コース上ではGRヤリスとシビック TYPE Rの直接対決も

「スーパー耐久シリーズ2021 Powered by Hankook」(以下、S耐)の開幕戦となる「もてぎスーパー耐久 5Hours Race」が3月20日~21日の2日間にわたりツインリンクもてぎにおいて開催された。21日には決勝レースが行なわれたが、スタート前からの雨が強くなってきたため15時25分で赤旗中断。赤旗終了時の順位でレースは成立し、総合優勝は赤旗終了時点でトップを走っていたST-Zクラスの777号車 D'station Vantage GT3(星野敏/藤井誠暢/近藤翼組)となった。

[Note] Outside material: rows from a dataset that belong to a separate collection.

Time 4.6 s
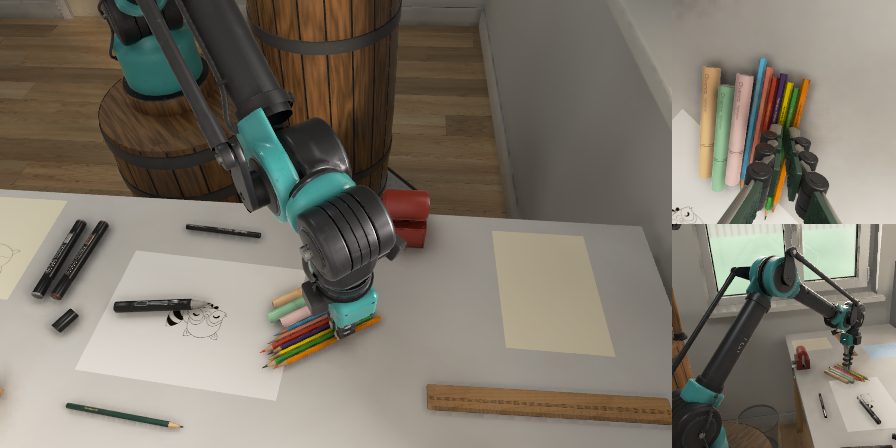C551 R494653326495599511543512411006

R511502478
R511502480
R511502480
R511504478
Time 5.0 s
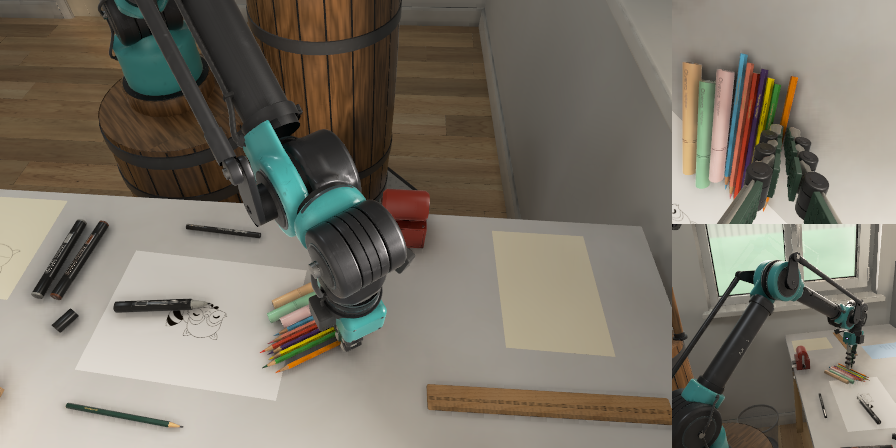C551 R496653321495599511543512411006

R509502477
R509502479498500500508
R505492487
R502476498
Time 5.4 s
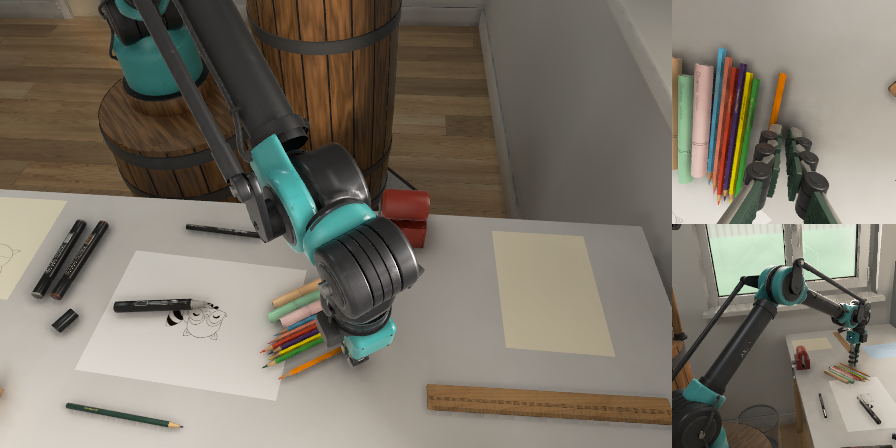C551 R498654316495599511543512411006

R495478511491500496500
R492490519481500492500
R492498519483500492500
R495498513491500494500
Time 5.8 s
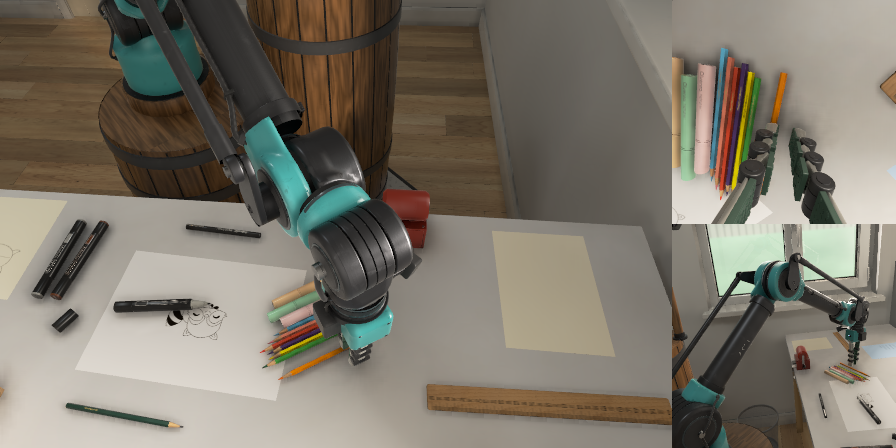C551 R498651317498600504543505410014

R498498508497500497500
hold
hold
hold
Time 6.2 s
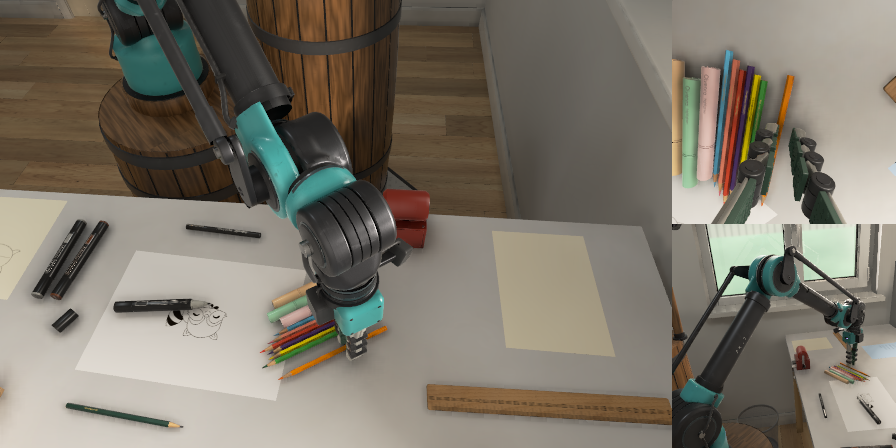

 また、モリゾウ選手 vs. 柿沼選手と開発者同士の対決で注目を集めていたST-2クラスは、743号車 Honda R&D Challenge FK8(木立純一/石垣博基/柿沼秀樹/山本謙悟組)が3位表彰台に。モリゾウ選手の32号車 ORC ROOKIE Racing GR YARIS(井口卓人/佐々木雅弘/MORIZO/松井孝充組)は、スタート前のエンジントラブルで最後尾となり、一時トップに立ったもののマシントラブルが発生。ピットに留まる時間が長くなり、モリゾウ選手に交代する前に赤旗中断。最終的にはクラス6位でゴールすることになった。

赤旗中断のレース、総合優勝は777号車 D'station Vantage GT3

総合優勝した777号車 D’station Vantage GT3(星野敏/藤井誠暢/近藤翼組)
雨のレースとなった開幕戦のスタート

 総合優勝を争う最上位クラスのST-Zクラスは、ポールポジションからスタートした16号車 PC Okazaki 911 GT3R(永井宏明/中山雄一/上村優太/大原佳祐組)がスタートからしばらくトップを維持していたものの、予選2位からスタートした777号車 D’station Vantage GT3(星野敏/藤井誠暢/近藤翼組)がオーバーテイクしてトップに立った。

 S耐の2021年シーズンではタイヤをピレリからハンコックへと変更しており、多くのチームがハンコックのウェットタイヤを履くのは決勝レースが初めてということになる。そのため、急遽レース前15分のウォームアップセッションが追加され、各チームとも慣熟走行を行なった。

 ただし、ほとんどのチームが初めて履くことになるハンコックのウェットタイヤの使い方に戸惑っており、その状況に上手に対応できたチームが上位に来ることになった。

 レースはスタートして2時間もすると徐々に雨足が強くなり、結局2度セーフティカーが導入された後、15時25分に赤旗が出され全車グリッドに整列した形で天候の回復を待つことに。しかし、それ以上回復が見込めそうにないため、スタートから4時間後となる16時にレース終了がアナウンスされた。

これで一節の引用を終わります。